When a French woman wrote a letter to her dead son, put it in a bottle and threw it into the sea, she never dreamed anyone would read it. But an author Karen Liebreich did indeed read it and moved by the anonymous mother's grief, set out to find her.
This adventure begins one spring day in 2002 when a French woman whose name we may never know, stood on a ferry crossing the chanel and threw a bundle of clothes into the sea. She next threw in some lilies and a bottle in the shape of a teardrop. The clothes had belonged to her son, Maurice, who had died at the age of 13, and the bottle held her letter to the boy "that no wind … no storm … not even death could ever destroy".
Parts of the letter said, "Forgive me for being so angry at your disappearance," the letter went on, "I still think there's been some mistake, and I keep waiting for God to fix it. “ Forgive me for not having known how to protect you from death. Forgive me for not having been able to find the words at that terrible moment when you slipped through my fingers … "
Once the bottle vanished, the ship docked, the mourning mother went home to get on with her life. She never dreamed the letter would reach shore, let alone that someone would read it.
This is the actual bottle.
Karen Liebreich, a London-based author, did just that a few weeks later. The bottle had washed up on a beach in Kent, where it caught the eye of her friend who was walking dogs. They opened up the bottle to find a thin scroll tied with a ribbon and enclosing a lock of hair.
As far as she could tell, the boy had died early one summer, probably by drowning. "For a long time," his mother wrote, "he travelled between two waters, between two lights, trying tirelessly to use up the strength in his outstretched arms. He submitted to the silence, the terrors and the cold … "

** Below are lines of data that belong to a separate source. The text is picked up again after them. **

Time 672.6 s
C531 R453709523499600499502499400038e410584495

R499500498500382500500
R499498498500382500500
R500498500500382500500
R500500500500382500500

She had, of course, been devastated – "My life started when he was born, and I thought it was over when he left me" – and for a while the author reading this note was afraid she might be reading a suicide note. But no, the woman was ready to move on. "While God gives me life," she wrote, "I promise you to live it to the full, to savour each instant in richness and serenity. I know that we will find one another, when the time comes."
As she read on Liebreich found herself crying. "I'm not a weepy person," she says, "but the letter was very beautiful and very moving."
Liebreich couldn't sleep that night. In the days that followed, she found herself resigned to find her. She wanted to know how Maurice had died; wanted to know what his mother was like; wanted to know if there was a way to track the origin of an unsigned letter in a bottle. Could she reassure herself that the grieving mother was all right.
Did the woman want to be found? Wouldn't that just rake up all that pain again? However, sending a letter in a bottle invites a stranger to pick it up and read it, so I wonder if the mother knew what she wanted when she launched the bottle. Regardless, she needed to tell the tale of her love for her son, the knowledge of his death and her despair.
Over the next few years, Liebreich consulted newspapers, bottle-makers, sailors, doctors, graphologists, psychologists, psychotherapists, secret servicemen, literature professors, forensic scientists, private detectives, even clairvoyants and tarot readers. "The letter would not leave me in peace," Liebreich writes. "But each time I considered giving up I thought I would make one more effort – one more email, one more phone call, one more visit to the library. The answer might be round the next corner."
After three years, Liebreich decided enough was enough. If she couldn't find Maurice's mother, she could at least write about the search. "If, somewhere, the letter-writer is alive," her book concludes, "then perhaps this book can serve as a clumsy 'letter-in-a-bottle' reply … I wonder if she will receive my message."
She did. In 2009, three years after the book came out in Britain, the nameless "she" got in touch to say she felt violated. As she put it, it was as though her story, her suffering, her very intimate being no longer belonged to her.
The author, who had no intention of upsetting her any more, gave her time. The two women finally met a month later. Largely, it seems, about the many things Liebreich and her helpers had got wrong. Maurice had not drowned, but been knocked off his bicycle. He had died in 1981, 21 years before the letter was written, not just a few.
But what about Liebreich's own belief that the writer wanted to be found? "It never occurred to me that anyone would find my letter in the bottle," the woman explained. "I thought it would smash in the waves and the fragments of glass and paper would gently disperse through the oceans. I gave it to the sea, to the universe: it was perhaps my way of talking to God."
Maurice's mother, who Liebreich has promised never to name, seems to have forgiven the author for reopening old wounds. She felt it was done sensitively and that was a great relief.